Pria yang digadang-gadang telah mendapat restu dari Prabowo untuk maju pada Pilkada Medan 2020 mendatang ini, mengaku Partai Gerindra tak aktif melakukan lobi-lobi untuk mendapatkan posisi menteri di kabinet kerja Jokowi-Ma’ruf.

“Gerindra sampai sekarang tidak aktif melobi ya. Harus dipahami, Gerindra dalam posisi siap duduk sebagai oposisi atau dalam pemerintah,” kata Dahnil di Kompleks Parlemen, Senayan, Jakarta, Senin (14/10/2019).

Menurut Dahnil, kedatangan Prabowo ke kediamannya Surya Paloh tadi malam (13/10/2019), hanya  ingin menyerahkan konsep untuk pemerintahan. “Jadi kami tidak pernah minta satu menteri, dua menteri, tiga menteri, sama sekali tidak.
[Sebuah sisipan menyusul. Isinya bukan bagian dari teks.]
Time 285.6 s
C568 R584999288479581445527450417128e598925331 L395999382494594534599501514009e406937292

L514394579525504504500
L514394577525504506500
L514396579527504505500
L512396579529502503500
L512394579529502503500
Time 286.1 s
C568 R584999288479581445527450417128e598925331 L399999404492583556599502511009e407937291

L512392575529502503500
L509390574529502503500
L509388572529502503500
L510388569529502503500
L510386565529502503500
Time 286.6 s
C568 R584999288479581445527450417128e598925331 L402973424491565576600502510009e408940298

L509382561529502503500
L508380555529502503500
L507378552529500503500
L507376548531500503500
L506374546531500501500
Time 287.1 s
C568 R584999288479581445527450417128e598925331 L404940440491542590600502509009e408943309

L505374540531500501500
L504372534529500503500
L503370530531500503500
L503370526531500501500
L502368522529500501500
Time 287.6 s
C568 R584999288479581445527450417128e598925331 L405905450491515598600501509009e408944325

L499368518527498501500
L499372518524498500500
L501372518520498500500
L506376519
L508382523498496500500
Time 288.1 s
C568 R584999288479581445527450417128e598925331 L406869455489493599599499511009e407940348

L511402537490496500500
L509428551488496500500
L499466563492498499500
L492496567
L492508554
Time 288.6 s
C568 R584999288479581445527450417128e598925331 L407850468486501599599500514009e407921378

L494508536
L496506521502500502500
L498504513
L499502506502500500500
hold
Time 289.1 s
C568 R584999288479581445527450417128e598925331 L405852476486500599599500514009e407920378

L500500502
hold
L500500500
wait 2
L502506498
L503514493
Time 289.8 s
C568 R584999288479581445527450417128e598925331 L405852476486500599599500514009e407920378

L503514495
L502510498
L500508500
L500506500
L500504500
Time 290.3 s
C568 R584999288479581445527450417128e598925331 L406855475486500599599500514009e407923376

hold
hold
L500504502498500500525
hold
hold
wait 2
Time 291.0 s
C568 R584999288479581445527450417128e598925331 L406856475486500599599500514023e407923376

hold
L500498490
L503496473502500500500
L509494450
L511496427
Jadi Pak Prabowo posisinya sangat pasif. Bahkan rekonsiliasi diundang Pak Jokowi dan Ibu Mega,” ujar dia.

Selanjutnya, Dahnil mengatakan, pihaknya tak mempermasalahkan jika konsep-konsep itu diterima pemerintah meskipun Gerindra tak mendapatkan kursi menteri.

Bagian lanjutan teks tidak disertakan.